# Large Map Coloring#

This example solves a map coloring problem to demonstrate an out-of-the-box use of
Ocean’s classical-quantum hybrid sampler, dwave-hybrid
`KerberosSampler`

, that enables you to solve problems
of arbitrary structure and size.

Map coloring is an example of a constraint satisfaction problem (CSP). CSPs require that all a problem’s variables be assigned values, out of a finite domain, that result in the satisfying of all constraints. The map-coloring CSP is to assign a color to each region of a map such that any two regions sharing a border have different colors.

The Map Coloring advanced example demonstrates lower-level coding of a similar problem, which gives the user more control over the solution procedure but requires the knowledge of some system parameters (e.g., knowing the maximum number of supported variables for the problem).
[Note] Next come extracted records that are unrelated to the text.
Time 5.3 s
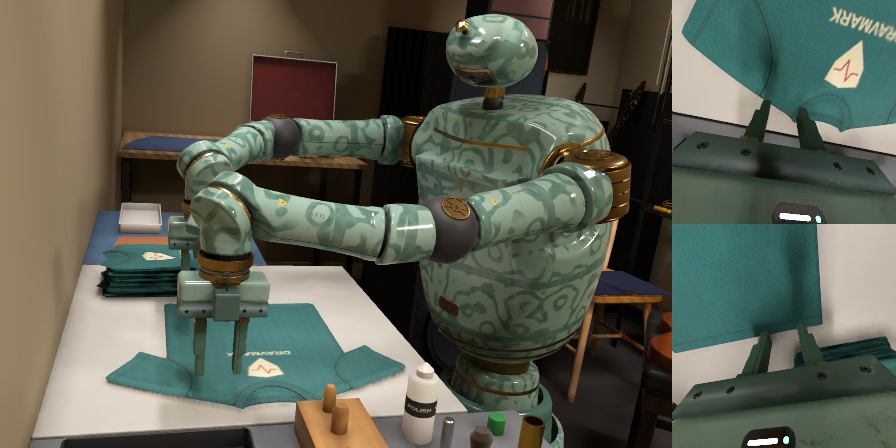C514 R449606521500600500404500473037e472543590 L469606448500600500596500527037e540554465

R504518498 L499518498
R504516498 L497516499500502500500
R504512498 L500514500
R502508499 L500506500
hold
Example Problem With Many Variables demonstrates the hybrid approach to problem solving in more detail by explicitly configuring the classical and quantum workflows.

## Example Requirements#

The code in this example requires that your development environment have Ocean software and be configured to access SAPI, as described in the Initial Set Up section.

## Solution Steps#

Section Workflow Steps: Formulation and Sampling describes the problem-solving workflow as consisting of two main steps: (1) Formulate the problem as an objective function in a supported model and (2) Solve your model with a D-Wave solver.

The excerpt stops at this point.